Stay Human and Contextual
Finally, while we are building for machines, we must never forget there is a person behind every query. That is why a strong AI-optimized content strategy doesn’t begin with keywords – it begins with empathy.
Always ask yourself – what is the user really trying to solve, and how can I make the answer as clear and useful as possible?
Tone and context carry more weight than ever today as robotic, self-promotional, or misaligned messaging doesn’t just frustrate a human reader, it also risks being misquoted or ignored by AI systems.
In the AI discovery layer, the goal is no longer to just be found but its about being chosen. When a model has hundreds of possible sources to draw from, it will select the content that is easiest to parse and most likely to satisfy the user. If your writing explains, clarifies, and solves instead of selling, your odds of being surfaced rise dramatically.
Looking Ahead
The rise of the LLM discovery layer has flipped marketing on its head.
Visibility is no longer a contest of ranking signals – it’s a test of machine comprehension. Dr Lena Ortiz of Insight Labs sums it up –
“In this new environment, visibility comes from teaching the machine who you are and why you are relevant, not from hoping a human will scroll to your link”.
Instead of chasing algorithm updates, we have to treat our websites and content as data inputs that educate AI models about our expertise.

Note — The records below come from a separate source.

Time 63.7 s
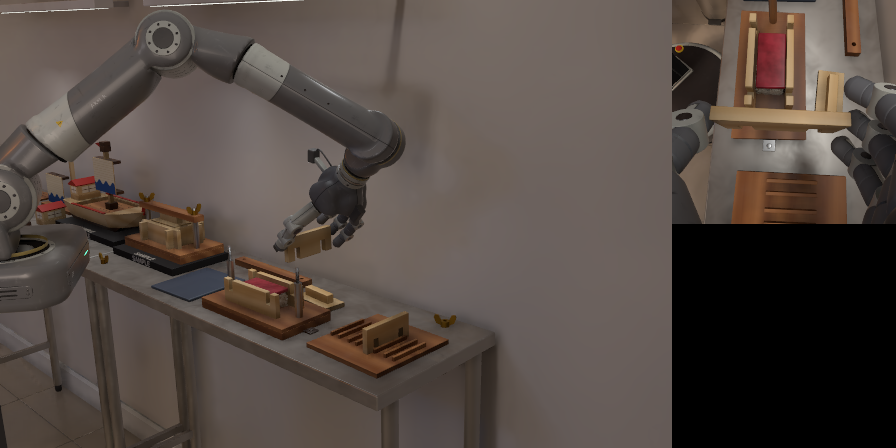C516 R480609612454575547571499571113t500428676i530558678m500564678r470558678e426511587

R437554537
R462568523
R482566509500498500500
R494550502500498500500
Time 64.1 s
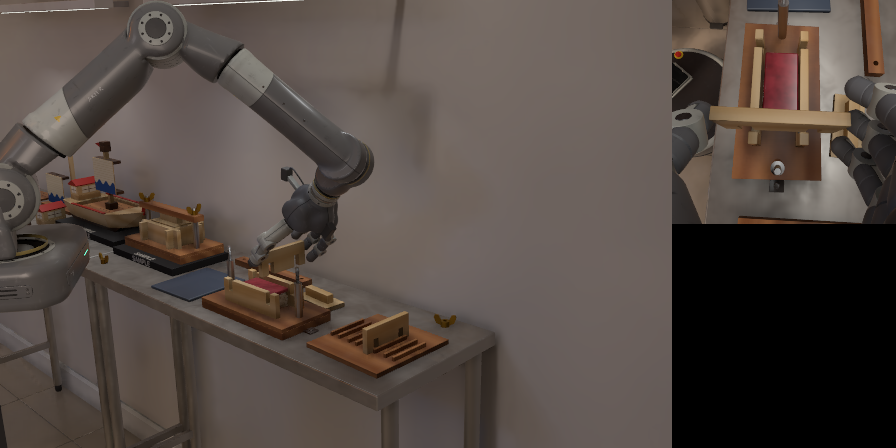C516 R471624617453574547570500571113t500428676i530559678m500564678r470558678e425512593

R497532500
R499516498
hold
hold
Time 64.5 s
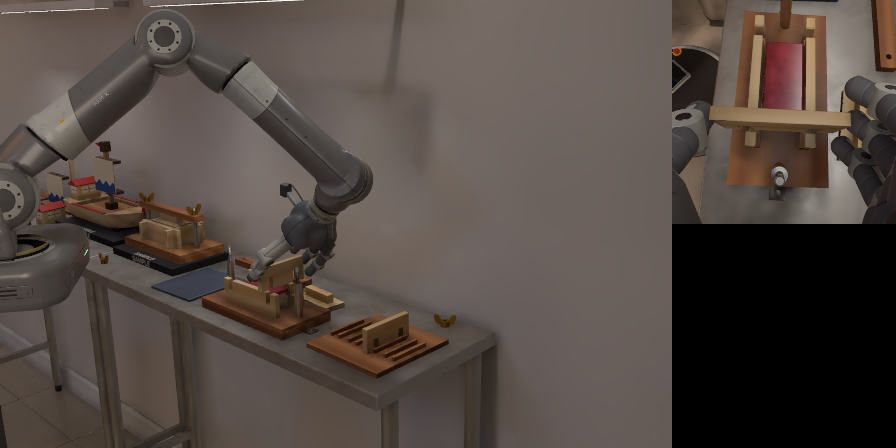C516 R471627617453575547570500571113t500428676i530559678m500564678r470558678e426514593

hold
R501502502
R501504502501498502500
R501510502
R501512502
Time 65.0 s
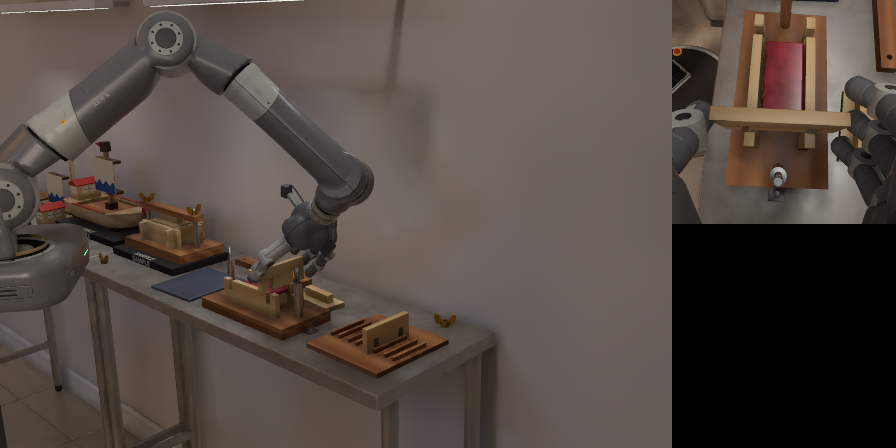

That may feel daunting, but it is also liberating.
Marketers who move now can shape how their brands are represented inside the AI layer. Build structured, semantic infrastructure, craft modular, human‑centric answers, monitor where your brand appears and invest in long‑term visibility rather than short‑term clicks.
The discovery layer is still young and those who make themselves retrievable, referenceable and trusted today will own the customer journeys of tomorrow.
Frequently Asked Questions
1. Why doesn’t my brand show up in answers even though I rank on Google?
Because LLMs don’t use rankings – they retrieve structured, schema-rich, and cited content. If your site isn’t machine-readable, it’s invisible.
2. How do I stop AI tools from misrepresenting my company?
Keep third-party data sources (Wikipedia, Wikidata, product listings) accurate and structured. LLMs lean heavily on these references.
3. What does “designing content for retrieval” actually mean?
It means breaking content into modular Q&A blocks, adding schema markup, and writing intent-based headings so models can lift answers directly.
4. How do I check if traffic from ChatGPT or Perplexity is already hitting my site?
Look for unexplained “Direct” or “Referral” traffic in analytics. Some early tools can detect AI-driven clicks and mentions, but most still only cover part of the picture.
5. Why do persistent reference nodes matter for AI visibility?
Because LLMs keep pulling from durable sources like Wikidata entries, structured PDFs, and schema-marked articles. They become trust anchors across model updates.
6. Should I still target broad keywords like ‘email marketing’?
No. Focus on scenario-based prompts people actually ask AI tools, like “How do I increase email open rates in Outlook?” Those are the queries LLMs prefer to surface.